Tofu & Mushroom One-Pot Spiral Pasta

This comforting one-pot pasta dish is a nourishing blend of savoury mushrooms, sweet capsicum and wholemeal spirals, all cooked together in a protein-rich tofu, garlic and veggie stock sauce. It's quick to prepare using a pressure cooker or Instant Pot and perfect for batch cooking or a simple family weeknight dinner. It's a flavourful way to power your day; no draining or extra pans needed!

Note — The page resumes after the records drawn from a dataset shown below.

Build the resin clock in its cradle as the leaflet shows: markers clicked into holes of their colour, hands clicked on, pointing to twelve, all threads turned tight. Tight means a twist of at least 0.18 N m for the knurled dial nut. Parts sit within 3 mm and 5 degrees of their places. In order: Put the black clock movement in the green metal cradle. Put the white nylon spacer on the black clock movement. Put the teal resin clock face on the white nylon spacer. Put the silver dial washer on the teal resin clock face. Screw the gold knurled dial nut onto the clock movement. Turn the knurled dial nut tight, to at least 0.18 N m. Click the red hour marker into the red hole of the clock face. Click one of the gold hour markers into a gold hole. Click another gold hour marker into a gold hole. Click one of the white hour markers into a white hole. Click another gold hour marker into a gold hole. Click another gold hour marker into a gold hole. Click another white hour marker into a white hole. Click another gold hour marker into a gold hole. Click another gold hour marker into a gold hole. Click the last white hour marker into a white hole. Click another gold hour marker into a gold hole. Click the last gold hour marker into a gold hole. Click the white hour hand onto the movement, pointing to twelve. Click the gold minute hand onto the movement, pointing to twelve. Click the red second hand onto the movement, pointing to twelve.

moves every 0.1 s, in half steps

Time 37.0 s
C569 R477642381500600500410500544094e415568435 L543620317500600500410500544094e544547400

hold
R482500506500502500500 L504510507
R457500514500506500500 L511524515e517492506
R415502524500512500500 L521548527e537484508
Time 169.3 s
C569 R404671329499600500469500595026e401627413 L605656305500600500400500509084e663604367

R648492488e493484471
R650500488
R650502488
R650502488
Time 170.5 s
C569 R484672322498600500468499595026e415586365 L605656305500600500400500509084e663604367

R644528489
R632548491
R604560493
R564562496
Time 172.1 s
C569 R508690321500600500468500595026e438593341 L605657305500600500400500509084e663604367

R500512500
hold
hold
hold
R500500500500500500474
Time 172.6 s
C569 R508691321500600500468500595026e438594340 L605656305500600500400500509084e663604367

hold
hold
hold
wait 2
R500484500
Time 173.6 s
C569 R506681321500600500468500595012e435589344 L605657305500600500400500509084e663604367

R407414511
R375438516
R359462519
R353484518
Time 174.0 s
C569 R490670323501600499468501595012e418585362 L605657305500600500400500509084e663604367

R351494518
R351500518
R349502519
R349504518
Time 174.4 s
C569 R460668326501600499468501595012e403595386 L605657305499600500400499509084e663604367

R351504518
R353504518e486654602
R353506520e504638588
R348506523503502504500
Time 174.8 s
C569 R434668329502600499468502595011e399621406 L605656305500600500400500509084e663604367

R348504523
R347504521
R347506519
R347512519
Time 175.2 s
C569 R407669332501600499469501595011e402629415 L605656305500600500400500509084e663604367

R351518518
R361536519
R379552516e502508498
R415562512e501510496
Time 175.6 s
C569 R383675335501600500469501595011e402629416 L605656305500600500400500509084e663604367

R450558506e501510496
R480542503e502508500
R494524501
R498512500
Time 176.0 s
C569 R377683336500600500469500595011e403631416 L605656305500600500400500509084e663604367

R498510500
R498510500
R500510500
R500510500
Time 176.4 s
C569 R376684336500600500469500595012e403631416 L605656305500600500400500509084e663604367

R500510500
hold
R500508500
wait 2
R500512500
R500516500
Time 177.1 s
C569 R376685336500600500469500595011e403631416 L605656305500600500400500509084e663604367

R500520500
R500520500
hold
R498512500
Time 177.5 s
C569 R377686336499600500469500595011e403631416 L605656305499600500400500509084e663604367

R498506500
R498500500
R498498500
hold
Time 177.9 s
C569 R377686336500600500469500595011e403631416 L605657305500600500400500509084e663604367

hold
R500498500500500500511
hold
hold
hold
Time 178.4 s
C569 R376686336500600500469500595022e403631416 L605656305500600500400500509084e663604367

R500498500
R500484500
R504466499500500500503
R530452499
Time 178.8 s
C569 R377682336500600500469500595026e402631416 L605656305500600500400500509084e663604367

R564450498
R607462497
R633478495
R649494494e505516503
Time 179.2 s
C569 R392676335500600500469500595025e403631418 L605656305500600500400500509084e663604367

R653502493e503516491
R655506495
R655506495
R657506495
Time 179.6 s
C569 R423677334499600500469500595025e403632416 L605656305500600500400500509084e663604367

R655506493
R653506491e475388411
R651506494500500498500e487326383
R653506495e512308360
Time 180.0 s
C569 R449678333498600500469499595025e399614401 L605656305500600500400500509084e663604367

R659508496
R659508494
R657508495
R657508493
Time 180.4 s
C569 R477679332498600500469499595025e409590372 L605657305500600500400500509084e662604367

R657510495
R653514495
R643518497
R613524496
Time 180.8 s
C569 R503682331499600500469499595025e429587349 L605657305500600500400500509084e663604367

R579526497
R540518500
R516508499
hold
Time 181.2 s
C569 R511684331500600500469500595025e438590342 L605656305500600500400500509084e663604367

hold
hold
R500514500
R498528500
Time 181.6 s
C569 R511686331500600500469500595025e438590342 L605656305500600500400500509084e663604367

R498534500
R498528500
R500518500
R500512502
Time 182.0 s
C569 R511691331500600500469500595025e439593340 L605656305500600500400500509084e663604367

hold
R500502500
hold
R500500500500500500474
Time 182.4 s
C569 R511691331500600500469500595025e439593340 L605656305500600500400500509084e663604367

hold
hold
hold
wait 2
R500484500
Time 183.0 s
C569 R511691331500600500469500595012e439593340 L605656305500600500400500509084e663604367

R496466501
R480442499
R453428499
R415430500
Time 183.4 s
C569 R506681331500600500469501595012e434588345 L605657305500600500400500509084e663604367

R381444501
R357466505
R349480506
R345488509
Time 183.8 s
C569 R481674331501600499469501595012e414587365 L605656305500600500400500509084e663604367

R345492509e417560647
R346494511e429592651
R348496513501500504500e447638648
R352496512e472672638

Serves 6-8 | Prep time: 10 mins | Cooking time: 20 mins

INGREDIENTS

  • 450g/16oz firm tofu
  • 1.25L/42 fl oz liquid vegetable stock (low sodium)
  • 2 garlic cloves (add more if you like)
  • 6 large mushrooms
  • 1 yellow capsicum (bell pepper)
  • 3 spring onions
  • 1 tsp dried oregano
  • 1/2 tsp cayenne pepper
  • 500g/18oz wholemeal spiral pasta
  • Garnish: fresh herbs of choice

METHOD

  1. Break up the tofu into chunks and place in a blender along with the garlic cloves and the liquid vegetable stock. Blend for a couple of minutes.
  2. Chop the mushrooms and capsicum into chunks, and finely slice the onion.
  3. In your pot, add all the ingredients (blended tofu sauce, mushrooms, capsicum, onion & spices). Gently mix all the ingredients.
  4. Use the manual setting on your Instant Pot or pressure cooker, and set the cooking time to 8 minutes. If you’re not using wholemeal pasta, you can set the cooking time to 5 or 6 minutes. When the pressure cooking has finished, allow the pot to sit for about 5 to 6 minutes as it gradually releases steam, then do a quick release with a towel or a lid held above the vent to protect yourself from the hot steam.
  5. Pop open the lid and stir. Serve warm with your chosen garnish.
Before and after photos of the one pot tofu and mushroom spiral pasta dish
Before and after photos. The Left photo shows all ingredients in the pressure cooker pot before being cooked. The Right photo shows the spiral pasta and other ingredients after they’ve been pressure cooked.

Macros per serve (based on 6 serves from one pot) – Carb: 65g  Fat: 5g  Prot: 25g  Calories: 405

Note: To increase protein per serve, replace the wholemeal pasta with a lentil or chickpea pasta, however the cooking time may need to be set to 4 or 5 minutes as they take less time to cook.